Symbiomer : les marins de demain ?
Algoculture, aquaculture, pêche et ramassage d’algue sur le même bateau. C’est le métier innovant lancé par l’entreprise Symbiomer. Ses créateurs y voient l’activité maritime du futur dans le Trégor-Goëlo.
Bonne nouvelle pour Symbiomer, la société créée par Alexis Bouvet vient d’obtenir une concession dans l’est de l’île Maudez. Trois hectares où seront immergées des cages d’élevage de truites biologiques en parallèle avec de l’algoculture (lire aussi la Presse d’Armor du 17 mai 2017), ce qu’on appelle l’aquaculture multitrophique intégrée. Un procédé qui vise notamment à ce que les déjections produites par une production soient consommées par l’autre, dans la colonne d’eau.

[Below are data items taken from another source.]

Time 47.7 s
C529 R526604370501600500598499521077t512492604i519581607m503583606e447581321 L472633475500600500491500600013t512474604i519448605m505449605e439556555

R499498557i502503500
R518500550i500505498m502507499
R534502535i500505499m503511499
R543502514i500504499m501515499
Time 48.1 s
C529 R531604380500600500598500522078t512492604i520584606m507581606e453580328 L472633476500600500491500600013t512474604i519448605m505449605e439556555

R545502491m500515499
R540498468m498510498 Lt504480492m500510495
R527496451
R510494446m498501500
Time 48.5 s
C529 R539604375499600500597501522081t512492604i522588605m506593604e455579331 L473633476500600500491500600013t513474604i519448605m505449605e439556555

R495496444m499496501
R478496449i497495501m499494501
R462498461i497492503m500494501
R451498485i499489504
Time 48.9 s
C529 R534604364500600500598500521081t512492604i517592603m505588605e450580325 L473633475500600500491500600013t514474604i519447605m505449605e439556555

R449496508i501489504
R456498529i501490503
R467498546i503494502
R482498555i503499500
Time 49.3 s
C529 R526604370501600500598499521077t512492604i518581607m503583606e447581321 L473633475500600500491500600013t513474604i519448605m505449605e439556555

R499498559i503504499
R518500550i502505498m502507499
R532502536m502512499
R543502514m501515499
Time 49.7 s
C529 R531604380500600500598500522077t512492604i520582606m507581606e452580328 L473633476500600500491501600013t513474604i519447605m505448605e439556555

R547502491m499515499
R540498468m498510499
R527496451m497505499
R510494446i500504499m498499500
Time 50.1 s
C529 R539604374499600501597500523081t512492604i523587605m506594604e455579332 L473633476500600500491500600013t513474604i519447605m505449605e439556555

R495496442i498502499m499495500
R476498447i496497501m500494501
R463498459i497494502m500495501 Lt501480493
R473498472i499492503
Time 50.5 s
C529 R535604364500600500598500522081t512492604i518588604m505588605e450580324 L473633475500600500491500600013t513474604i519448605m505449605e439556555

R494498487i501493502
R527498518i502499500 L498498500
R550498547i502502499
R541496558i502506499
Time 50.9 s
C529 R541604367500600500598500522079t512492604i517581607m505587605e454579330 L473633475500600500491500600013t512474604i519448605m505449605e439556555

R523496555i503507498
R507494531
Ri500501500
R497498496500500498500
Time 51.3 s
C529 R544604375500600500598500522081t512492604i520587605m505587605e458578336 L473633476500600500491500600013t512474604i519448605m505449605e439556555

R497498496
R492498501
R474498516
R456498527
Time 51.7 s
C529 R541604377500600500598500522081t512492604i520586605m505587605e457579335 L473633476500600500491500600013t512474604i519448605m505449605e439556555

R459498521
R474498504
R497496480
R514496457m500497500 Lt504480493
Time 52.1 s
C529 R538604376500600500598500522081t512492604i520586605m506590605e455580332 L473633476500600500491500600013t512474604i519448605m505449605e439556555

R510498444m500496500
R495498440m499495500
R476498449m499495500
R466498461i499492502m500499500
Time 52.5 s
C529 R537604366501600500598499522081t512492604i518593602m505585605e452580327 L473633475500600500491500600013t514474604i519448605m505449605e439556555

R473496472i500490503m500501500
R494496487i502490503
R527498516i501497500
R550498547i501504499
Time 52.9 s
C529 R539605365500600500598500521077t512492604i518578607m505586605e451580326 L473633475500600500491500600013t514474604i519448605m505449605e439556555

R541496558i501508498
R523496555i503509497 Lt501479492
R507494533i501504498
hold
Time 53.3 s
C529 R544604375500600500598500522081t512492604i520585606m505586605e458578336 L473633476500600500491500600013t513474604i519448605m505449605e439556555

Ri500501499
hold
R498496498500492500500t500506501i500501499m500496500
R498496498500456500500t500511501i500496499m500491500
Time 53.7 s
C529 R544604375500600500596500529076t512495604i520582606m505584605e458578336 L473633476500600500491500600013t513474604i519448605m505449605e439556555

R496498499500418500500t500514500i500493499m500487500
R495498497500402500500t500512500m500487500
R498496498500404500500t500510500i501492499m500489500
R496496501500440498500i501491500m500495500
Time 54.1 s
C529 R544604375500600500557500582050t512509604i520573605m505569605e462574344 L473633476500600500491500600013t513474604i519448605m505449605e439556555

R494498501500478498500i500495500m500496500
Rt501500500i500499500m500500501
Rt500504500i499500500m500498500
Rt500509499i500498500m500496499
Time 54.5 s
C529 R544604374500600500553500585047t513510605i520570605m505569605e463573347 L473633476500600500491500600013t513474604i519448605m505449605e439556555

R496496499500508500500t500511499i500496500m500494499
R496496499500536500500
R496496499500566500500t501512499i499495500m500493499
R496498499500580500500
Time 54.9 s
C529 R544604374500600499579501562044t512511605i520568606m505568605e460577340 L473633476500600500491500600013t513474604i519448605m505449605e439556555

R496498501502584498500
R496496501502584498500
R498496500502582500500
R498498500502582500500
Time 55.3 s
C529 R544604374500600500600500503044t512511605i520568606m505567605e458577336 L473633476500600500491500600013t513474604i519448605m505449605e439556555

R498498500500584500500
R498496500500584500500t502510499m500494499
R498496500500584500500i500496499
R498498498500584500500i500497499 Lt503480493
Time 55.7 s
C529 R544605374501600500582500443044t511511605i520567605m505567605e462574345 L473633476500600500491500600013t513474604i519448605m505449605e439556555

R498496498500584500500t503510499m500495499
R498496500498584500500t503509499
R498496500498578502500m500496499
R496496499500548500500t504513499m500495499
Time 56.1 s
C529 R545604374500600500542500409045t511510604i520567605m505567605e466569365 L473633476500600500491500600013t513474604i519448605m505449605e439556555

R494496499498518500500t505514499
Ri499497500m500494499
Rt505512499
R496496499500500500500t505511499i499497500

Il a présenté son enteprise à un parterre d’élus, de décideurs économiques et de représentants de l’administration maritime à l’occasion de la remise d’un chèque d’encouragement au Crédit mutuel de Bretagne.
Algues en cage et à Bréhat
Une activité novatrice en France pour laquelle un bateau de pêche, l’Aube, a été spécialement aménagé. Il sera basé à Loguivy. « Il bénéficiera de tous les équipements du port : grue, chariot, chambre froide… » indique Yannick Hémeury co-actionnaire dans l’opération. Les truites passeront également en criée.
L’Aube pêchera aussi la coquille et récoltera des algues sur l’archipel de Bréhat. Cette polyvalence est aussi l’une des originalités de l’entreprise. Alexis Bouvet en fait la clé d’une démarche environnementale vertueuse et économiquement viable : « Concernant la matière naturelle, nous respecterons la saisonnalité, la traçabilité, la taille de coupe et ça, on sera capable de le faire parce que nos activités sont polyvalentes ».
10 tonnes à Saint-Malo
Le trentenaire a complété sa formation en cultures marines par un master en aménagement des territoires, là encore, son profil est peu courant. « Parce qu’être un bon technicien ne suffit pas, il faut bien connaître son territoire ».
L’entreprise sera spécialisée dans les macro-algues. Celles qui ne seront pas produites dans les cages, seront récoltées à pied et au scoubidou dans l’archipel de Bréhat.
Ce mercredi, symbiomer a livré les premières 10 tonnes d’ascophyllum à la société malouine Goëmar, filiale du groupe américain Arysta, qui joue un rôle majeur en Bretagne dans le domaine des applications algales innovantes. L’entreprise malouine réceptionne quotidiennement 10 tonnes de la seule ascophyllum.
Applications nobles
Goëmar fabrique notamment des biostimulants et vaccins pour l’arboriculture. Pour Alexis Bouvet, la demande est là. « Il y a une grosse demande sur les algues et en plus sur des applications nobles, porteuses de sens, notamment des substituts aux pesticides ». Sachant que l’archipel de Bréhat est probablement le champ d’algues le plus qualitatif d’Europe, le jeune entrepreneur veut y croire.
Car l’enjeu économique se trouve dans la fourniture de matière première, insuffisante en France. « On importe l’équivalent de 140 000 tonnes d’algues par an, essentiellement issues de récolte, seuls 2 % viennent de l’algoculture ».
Déficit en truites de mer
Même demande du côté de l’aquaculture.
« Aujourd’hui, on a un déficit de 2000 tonnes de truites de mer en France, on n’a pas encore mis une seule truite en cage que deux grossistes de Rungis veulent l’exclusivité sur le produit, le Groupe Le Graët est aussi intéressé » indique Yannick Hémeury qui fait remarquer qu’il s’agit « de la première pisciculture en mer créé en France depuis 22 ans ».
Un modèle exportable ?
L’occasion pour l’ancien armateur de rendre hommage à Louis Le Bellec qui avait déjà créé le groupement aquacole de Loguivy-de la-Mer dans les années 70.
Et Yannick Hémeury ne cesse de marteler que l’avenir est là pour les professionnels : « ce type de pêche va pouvoir s’exporter sur la littoral du Trégor-Goëlo, c’est un complément d’activité pour les pêcheurs et les ostréiculteurs ».